Dans un contexte politique et économique, la perception de l’utilité publique de l’architecture, pourtant inscrite dans la loi de 1977, n’a jamais été aussi ténue. La simplification des procédures administratives d’urbanisme et les débats sur les seuils limitant le recours à l’architecte interpellent notre capacité collective à envisager qualitativement notre cadre de vie. Aussi l’ANABF propose-t-elle la création d’un diagnostic architectural, le “DA”, généralisant l’expertise architecturale à l’ensemble des autorisations d’urbanisme. Dans ce but, la mise en jeu systématique des architectes, précisément sur ce large champ de l’urbanisme échappant à l’établissement d’un projet architectural en tant que tel, est déterminante. Le “DA” permet de poser le cadre de toute opération où de tous travaux soumis à une autorisation d’urbanisme. Il constitue un acte préparatoire à la conception d’un projet. Exclusivement établi par un architecte, il ne donne lieu à aucune formalisation dessinée ni prescription technique.
Son objet est en premier lieu de guider et de sensibiliser le demandeur d’une autorisation
d’urbanisme aux enjeux paysagers, urbains, architecturaux, voire patrimoniaux, auxquels se confronte son projet. Cette analyse doit appréhender les règlements d’urbanisme en vigueur, apprécier la valeur qualitative du contexte spatial et bâti et aboutir, au terme du diagnostic, à des prescriptions écrites spécifiques à l’opération, susceptibles de garantir, par leur observance, l’insertion du projet dans son environnement du point de vue de l’intérêt public.
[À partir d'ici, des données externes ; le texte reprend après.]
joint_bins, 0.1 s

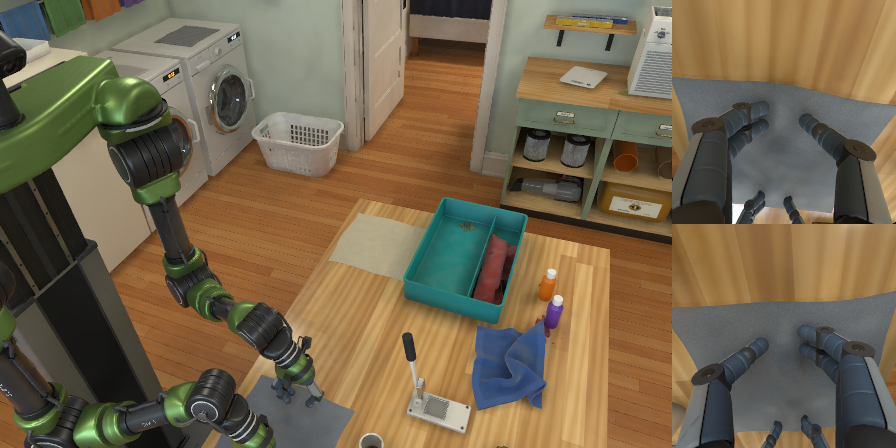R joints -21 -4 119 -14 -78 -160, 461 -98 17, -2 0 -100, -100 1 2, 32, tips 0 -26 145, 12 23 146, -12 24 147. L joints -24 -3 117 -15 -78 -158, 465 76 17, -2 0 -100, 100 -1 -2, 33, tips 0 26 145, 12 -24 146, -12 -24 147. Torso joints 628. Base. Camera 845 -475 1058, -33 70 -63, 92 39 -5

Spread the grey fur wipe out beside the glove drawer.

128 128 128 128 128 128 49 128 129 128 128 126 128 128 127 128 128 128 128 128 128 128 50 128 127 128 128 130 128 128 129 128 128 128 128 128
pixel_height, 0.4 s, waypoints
Ces prescriptions paysagères, urbaines et architecturales sont portées à la connaissance du pétitionnaire d’une part et de l’autorité compétente délivrant l’autorisation -le maire en général- d’autre part, afin d’en disposer pour l’instruction du dossier et motiver sa prise de décision. Dès lors, l’arbitrage relatif à la qualité paysagère, urbaine et architecturale du projet n’est plus soumis à une incapacité technique mais bien à une décision de l’autorité en charge de la politique urbaine sur le territoire, éclairée par l’expertise d’un architecte.
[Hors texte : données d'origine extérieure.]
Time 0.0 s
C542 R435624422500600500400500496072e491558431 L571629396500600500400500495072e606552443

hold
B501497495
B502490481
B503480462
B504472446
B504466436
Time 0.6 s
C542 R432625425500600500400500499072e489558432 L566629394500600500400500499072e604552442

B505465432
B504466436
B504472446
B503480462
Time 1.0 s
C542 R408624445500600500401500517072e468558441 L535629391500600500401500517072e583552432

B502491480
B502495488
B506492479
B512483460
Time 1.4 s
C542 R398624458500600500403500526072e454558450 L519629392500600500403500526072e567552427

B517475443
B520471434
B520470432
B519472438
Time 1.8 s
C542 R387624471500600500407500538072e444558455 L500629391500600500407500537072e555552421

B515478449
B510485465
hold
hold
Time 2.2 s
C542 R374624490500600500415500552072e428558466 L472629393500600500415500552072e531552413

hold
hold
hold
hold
L’ANABF s’engage auprès de l’Ordre national des architectes et propose le projet de création d’un Diagnostic architectural obligatoire, attaché à toute demande d’autorisation d’urbanisme : la qualité du cadre de vie ne se borne pas à quelques réalisations exceptionnelles pour quelques territoires privilégiés. L’affirmation d’une politique d’aménagement contribuant à des fractures territoriales, y compris dans leur dimension culturelle dont l’architecture est une expression concrète, n’est plus soutenable. Ainsi, les espaces protégés ne peuvent constituer une exception qualitative, un “alibi”, en
contrepoint d’un délaissement global des espaces ne bénéficiant pas d’un régime de protection. La qualité architecturale ne doit pas devenir une exception et se circonscrire à quelques réalisations d’auteurs pour une frange choisie de la population.
L’utilité publique de l’architecture, c’est la reconnaissance globale du métier d’architecte, dont l’expertise est en œuvre au quotidien sur tous les territoires.
L’excellence des espaces protégés sera mieux comprise et exigée par nos concitoyens dès lors qu’une sensibilisation sur l’intégralité des actes de bâtir et sur l’ensemble du territoire national fera l’objet d’une politique explicite.